If we actually succeed in seeing an event horizon, we will know that the problems we have in rhyming quantum theory and general relativity are not abstract problems, but are very real. And we can point to them in the very real shadowy regions of black holes in a clearly marked region of our universe.

This is perhaps also the place where these problems will eventually be solved.

We could do this by obtaining sharper images of the shadow, or maybe by tracing stars and pulsars as they orbit around black holes, through measuring spacetime ripples as black holes merge, or as is most likely, by using all of the techniques that we now have, together, to probe black holes.

A once exotic concept is now a real working laboratory

As a student, I wondered what to study:particle physics or astrophysics? After reading many popular science articles, my impression was that particle physics had already reached its peak.
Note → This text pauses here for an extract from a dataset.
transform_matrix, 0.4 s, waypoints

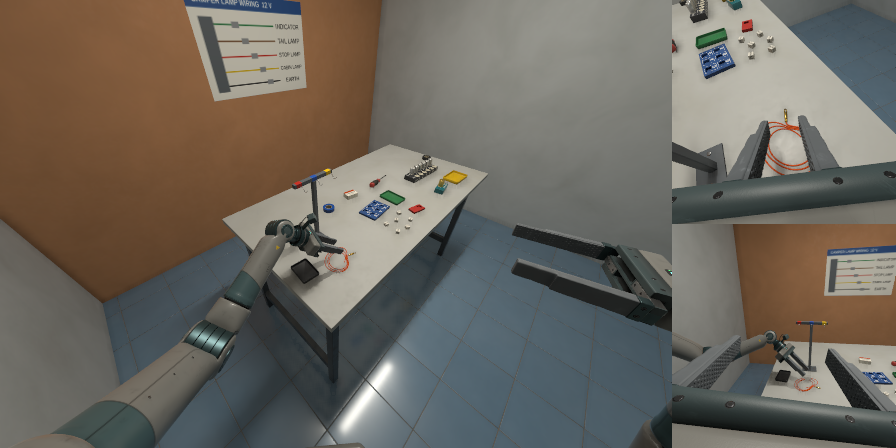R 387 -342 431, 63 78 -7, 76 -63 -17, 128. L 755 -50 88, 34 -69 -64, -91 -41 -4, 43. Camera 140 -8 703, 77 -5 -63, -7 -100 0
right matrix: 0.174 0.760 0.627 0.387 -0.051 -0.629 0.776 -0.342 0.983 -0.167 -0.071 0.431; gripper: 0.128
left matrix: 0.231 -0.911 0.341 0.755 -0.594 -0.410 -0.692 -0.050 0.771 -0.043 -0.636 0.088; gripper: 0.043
This field had established an impressive standard model and was able to explain most of the forces and the particles governing our world.

Astronomy though, had just started to explore the depths of a fascinating universe. There was still a lot to be discovered. And I wanted to discover something.

Til sidst, I chose astrophysics as I wanted to understand gravity. And since you find the most extreme gravity near black holes, I decided to stay as close to them as possible.

I dag, what used to be an exotic concept when I started my studies, promises to become a very real and very much visible physics laboratory in the not too distant future.

This story is republished courtesy of ScienceNordic, the trusted source for English-language science news from the Nordic countries. Læs den originale historie her.